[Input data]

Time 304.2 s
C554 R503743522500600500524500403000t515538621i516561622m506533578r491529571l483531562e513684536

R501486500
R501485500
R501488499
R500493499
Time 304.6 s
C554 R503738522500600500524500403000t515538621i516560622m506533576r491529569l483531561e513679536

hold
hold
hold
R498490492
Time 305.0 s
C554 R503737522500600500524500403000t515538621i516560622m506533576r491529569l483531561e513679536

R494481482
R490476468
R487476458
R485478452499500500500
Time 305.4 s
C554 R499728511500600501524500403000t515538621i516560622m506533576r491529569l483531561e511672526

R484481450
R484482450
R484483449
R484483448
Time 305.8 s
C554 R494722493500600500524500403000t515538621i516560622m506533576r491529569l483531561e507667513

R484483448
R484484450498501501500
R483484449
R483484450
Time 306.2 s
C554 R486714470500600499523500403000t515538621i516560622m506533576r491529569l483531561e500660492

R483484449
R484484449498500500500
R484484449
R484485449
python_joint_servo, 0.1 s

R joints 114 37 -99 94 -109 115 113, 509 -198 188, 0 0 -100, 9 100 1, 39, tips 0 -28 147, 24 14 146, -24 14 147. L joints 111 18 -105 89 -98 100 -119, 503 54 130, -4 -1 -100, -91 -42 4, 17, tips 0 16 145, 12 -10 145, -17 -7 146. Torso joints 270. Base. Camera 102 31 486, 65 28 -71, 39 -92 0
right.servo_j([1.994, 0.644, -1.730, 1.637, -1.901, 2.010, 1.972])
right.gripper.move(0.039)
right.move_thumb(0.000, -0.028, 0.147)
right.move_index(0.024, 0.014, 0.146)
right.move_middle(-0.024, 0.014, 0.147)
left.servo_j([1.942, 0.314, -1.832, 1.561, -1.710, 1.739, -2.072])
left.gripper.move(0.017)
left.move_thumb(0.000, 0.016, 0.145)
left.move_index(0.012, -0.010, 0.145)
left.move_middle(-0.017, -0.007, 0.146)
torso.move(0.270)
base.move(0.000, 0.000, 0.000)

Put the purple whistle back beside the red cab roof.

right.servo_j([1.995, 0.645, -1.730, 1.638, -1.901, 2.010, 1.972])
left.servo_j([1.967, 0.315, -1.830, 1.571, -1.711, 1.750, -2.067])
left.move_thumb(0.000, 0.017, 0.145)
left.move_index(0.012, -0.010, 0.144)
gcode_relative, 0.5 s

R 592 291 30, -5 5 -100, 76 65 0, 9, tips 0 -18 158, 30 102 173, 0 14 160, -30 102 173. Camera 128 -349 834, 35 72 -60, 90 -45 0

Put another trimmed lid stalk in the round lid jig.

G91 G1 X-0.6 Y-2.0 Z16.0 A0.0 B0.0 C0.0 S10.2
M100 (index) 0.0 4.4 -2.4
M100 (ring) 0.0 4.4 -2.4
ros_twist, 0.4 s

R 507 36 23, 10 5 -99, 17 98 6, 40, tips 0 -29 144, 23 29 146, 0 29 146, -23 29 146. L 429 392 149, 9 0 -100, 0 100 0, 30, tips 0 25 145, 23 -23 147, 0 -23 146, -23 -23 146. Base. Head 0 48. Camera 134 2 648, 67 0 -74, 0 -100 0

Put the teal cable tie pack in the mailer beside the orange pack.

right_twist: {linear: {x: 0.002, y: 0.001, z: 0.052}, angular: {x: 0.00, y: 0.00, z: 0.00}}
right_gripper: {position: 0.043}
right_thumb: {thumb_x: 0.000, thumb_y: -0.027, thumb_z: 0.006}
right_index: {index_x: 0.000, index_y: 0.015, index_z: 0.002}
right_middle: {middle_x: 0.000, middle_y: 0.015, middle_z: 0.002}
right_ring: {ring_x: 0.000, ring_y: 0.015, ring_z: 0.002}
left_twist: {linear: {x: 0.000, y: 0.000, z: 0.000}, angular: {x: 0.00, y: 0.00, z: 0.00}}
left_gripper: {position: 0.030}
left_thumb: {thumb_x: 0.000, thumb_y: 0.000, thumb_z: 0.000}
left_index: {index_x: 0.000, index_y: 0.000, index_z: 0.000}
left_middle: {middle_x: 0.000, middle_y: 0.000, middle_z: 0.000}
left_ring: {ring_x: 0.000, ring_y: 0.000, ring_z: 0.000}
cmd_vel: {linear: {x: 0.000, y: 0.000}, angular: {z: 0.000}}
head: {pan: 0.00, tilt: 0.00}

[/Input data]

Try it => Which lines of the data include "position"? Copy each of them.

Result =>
right_gripper: {position: 0.043}
left_gripper: {position: 0.030}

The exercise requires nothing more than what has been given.